Permissions
Permissions decide what a client can and cannot do on a hub.
The hub answers where does the client connect? The client answers what is connecting? Permissions answer what is allowed?
Create permissions after the client exists and the hub is clear. Use Live Map later to confirm the connected client behaves as expected.
Start Here If
Section titled “Start Here If”- access is too wide or too narrow;
- a client sees permission denied;
- a client action is access blocked;
- a client can do too much or too little;
- a permission set is hard to review;
- you need to split broad access into smaller purpose-based rules.
At a Glance
Section titled “At a Glance”| Question | Simple answer |
|---|---|
| What are permissions? | Rules for what a client may do on a hub. |
| When do I create them? | After the client exists. |
| What should they include? | The hub, linked clients, allowed actions, blocked actions, and notes. |
| What is safest first? | Narrow access for one purpose. |
| What should be rare? | Everything access or full control. |
What Permissions Contain
Section titled “What Permissions Contain”Permissions usually include:
- a hub it belongs to;
- one or more clients;
- allowed actions;
- blocked actions;
- optional safety rules;
- a description for team context;
- notes that explain why the access exists.
Common Permission Styles
Section titled “Common Permission Styles”Specific permissions allow only named actions. Use these for most clients.
Safety rules keep permissions intentionally narrow and safer for public-facing clients.
Everything access is wide. Use it only when the client has a trusted purpose and the risk is understood.
How to Read Permissions
Section titled “How to Read Permissions”Read permissions from top to bottom:
- Hub: the place these permissions apply.
- Linked clients: the clients that receive these permissions.
- Allowed actions: what those clients can do.
- Blocked actions: what stays blocked.
- Notes: why these permissions exist.
If the client name and permissions name do not clearly explain the relationship, rename or describe them before adding more rules.
Create Permissions
Section titled “Create Permissions”Create permissions after the client exists. That makes the relationship easier to read.
- Open Permissions. Select Create.
- Choose a hub. Permissions always apply to one hub.
- Name the permissions. Use a purpose-based name, such as
frontdesk-questions-only. - Link clients. Select the clients that should receive this access.
- Choose the shape. Use narrow access for most clients.
- Review allowed and blocked actions. Allow only what is needed and block risky actions.
Before saving, read the permissions sentence in plain language:
These clients can do these actions on this hub, and these actions stay blocked.
If that sentence is hard to say, split the permissions or rename them before adding more clients.
Public Hub Safety Defaults
Section titled “Public Hub Safety Defaults”For public hub access, Thalovant favors narrow defaults:
- no wider message sending;
- no escalation, which means no higher-level requests;
- no propagation, which means no passing work along;
- no full-control access;
- normal question access only.
That keeps public clients useful while limiting accidental wide control.
Common Permission Shapes
Section titled “Common Permission Shapes”If access feels too wide, too narrow, or the client can do too much or too little, start by reading the permission shape before changing allowed actions.

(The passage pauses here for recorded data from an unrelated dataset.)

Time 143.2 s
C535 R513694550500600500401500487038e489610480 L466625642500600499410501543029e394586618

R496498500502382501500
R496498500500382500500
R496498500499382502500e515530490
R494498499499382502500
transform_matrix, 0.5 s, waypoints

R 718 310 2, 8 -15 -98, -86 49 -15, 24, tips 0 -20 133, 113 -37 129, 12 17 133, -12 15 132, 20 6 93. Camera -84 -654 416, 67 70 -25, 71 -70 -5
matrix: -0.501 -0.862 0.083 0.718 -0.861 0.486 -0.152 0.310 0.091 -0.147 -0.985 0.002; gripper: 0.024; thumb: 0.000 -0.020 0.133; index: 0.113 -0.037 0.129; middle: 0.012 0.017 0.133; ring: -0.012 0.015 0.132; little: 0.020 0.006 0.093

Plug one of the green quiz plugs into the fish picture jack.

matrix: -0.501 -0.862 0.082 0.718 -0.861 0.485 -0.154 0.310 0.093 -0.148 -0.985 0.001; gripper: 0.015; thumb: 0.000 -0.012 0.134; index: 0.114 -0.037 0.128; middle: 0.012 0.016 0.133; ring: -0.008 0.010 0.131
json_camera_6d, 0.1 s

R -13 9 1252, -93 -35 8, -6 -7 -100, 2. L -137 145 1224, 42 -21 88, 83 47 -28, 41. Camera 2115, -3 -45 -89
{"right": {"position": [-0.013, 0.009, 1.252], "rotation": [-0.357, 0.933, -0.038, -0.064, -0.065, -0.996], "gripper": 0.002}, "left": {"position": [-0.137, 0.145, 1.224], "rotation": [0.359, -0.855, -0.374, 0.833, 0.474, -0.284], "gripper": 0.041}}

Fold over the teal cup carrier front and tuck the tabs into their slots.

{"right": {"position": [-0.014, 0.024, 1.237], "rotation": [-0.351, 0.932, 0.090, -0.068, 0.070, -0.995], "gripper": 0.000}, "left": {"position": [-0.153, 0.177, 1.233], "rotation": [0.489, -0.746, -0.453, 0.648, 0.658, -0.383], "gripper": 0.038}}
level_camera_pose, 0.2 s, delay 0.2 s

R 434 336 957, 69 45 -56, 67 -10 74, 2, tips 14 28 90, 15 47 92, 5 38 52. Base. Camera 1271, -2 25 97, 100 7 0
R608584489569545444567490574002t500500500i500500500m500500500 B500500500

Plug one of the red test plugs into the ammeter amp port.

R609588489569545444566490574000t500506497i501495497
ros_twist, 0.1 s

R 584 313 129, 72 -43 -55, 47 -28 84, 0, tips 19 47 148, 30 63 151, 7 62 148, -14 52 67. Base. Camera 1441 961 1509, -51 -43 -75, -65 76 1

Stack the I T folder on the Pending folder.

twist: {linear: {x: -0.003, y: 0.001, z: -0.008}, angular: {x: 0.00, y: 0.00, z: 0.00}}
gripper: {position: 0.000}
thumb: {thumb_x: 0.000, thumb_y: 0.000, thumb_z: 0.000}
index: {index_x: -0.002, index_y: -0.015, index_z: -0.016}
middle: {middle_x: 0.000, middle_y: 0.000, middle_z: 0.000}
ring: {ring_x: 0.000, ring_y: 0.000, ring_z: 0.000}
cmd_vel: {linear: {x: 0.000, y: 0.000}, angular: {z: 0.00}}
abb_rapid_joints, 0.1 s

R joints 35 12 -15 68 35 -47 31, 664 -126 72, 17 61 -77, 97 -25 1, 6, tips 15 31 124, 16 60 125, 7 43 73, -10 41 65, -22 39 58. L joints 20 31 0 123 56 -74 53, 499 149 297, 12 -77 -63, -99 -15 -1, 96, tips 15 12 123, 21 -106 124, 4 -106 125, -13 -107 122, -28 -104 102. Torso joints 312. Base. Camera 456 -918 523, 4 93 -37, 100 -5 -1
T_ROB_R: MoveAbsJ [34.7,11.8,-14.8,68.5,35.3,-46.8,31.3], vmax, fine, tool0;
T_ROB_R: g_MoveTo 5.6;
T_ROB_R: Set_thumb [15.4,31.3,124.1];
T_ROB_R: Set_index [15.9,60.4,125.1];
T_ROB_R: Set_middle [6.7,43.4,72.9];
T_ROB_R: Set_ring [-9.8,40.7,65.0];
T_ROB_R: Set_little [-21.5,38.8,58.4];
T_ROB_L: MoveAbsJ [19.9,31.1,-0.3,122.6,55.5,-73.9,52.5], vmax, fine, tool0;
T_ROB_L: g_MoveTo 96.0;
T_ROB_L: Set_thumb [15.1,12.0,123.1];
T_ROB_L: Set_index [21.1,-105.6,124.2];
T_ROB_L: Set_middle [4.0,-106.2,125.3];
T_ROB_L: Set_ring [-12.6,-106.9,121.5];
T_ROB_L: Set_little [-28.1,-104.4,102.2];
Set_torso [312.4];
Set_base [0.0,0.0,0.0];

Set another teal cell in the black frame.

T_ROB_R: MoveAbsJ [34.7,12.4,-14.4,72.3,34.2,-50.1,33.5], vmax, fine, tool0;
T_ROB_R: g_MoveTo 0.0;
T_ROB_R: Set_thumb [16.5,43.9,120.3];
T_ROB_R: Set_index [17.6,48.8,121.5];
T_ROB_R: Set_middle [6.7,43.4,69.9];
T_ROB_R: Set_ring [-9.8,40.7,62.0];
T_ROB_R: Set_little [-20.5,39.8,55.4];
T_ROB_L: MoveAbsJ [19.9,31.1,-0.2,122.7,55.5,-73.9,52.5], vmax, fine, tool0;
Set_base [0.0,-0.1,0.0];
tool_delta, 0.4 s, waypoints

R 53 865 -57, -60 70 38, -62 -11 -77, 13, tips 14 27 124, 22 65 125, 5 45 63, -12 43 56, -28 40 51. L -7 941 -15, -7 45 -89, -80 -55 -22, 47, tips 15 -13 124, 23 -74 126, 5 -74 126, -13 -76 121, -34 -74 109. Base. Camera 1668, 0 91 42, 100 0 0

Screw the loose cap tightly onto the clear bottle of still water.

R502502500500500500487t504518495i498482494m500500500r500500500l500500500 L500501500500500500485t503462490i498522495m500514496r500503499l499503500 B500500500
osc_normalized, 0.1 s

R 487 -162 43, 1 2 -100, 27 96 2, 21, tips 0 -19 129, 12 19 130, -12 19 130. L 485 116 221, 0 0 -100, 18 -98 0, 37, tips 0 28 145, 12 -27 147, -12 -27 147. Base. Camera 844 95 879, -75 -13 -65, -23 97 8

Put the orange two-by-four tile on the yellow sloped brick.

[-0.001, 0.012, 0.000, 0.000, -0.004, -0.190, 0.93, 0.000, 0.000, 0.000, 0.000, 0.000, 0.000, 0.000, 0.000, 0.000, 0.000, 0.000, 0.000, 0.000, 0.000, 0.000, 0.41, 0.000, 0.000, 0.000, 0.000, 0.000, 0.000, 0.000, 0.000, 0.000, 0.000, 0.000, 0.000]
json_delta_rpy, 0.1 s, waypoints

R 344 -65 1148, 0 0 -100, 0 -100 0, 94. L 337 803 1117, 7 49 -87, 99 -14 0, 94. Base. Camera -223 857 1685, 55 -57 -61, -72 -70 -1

If someone describes the problem as too much access, use this section before adding another blocked action.
If the visible message says permission denied or access blocked, compare the linked client, allowed actions, and blocked actions before changing the hub.
| Style | Use it when | Typical access |
|---|---|---|
| Question-only | A user-facing client should ask normal questions. | Questions and status, with wider controls blocked. |
| Observer | A client only needs health or status. | Read-only access. |
| Skill helper | A client helps Thalovant see available skills. | Skill sharing plus only the small reads it needs. |
| Temporary task | A trusted client performs one narrow job. | Specific actions with a clear description. |
Live Skill Suggestions
Section titled “Live Skill Suggestions”When a hub has a client sharing live skill information, the permissions builder can show available skills. This helps you block exact items without guessing names.
If live suggestions are not available yet, permissions still work. Start simple, then return later when suggestions appear.
Permissions Are Ready When
Section titled “Permissions Are Ready When”Permissions are ready when:
- the name explains the purpose;
- the linked clients all need the same kind of access;
- allowed actions are specific;
- wider controls are blocked unless there is a written reason;
- notes explain why the access exists;
- a teammate could read the permissions sentence without guessing.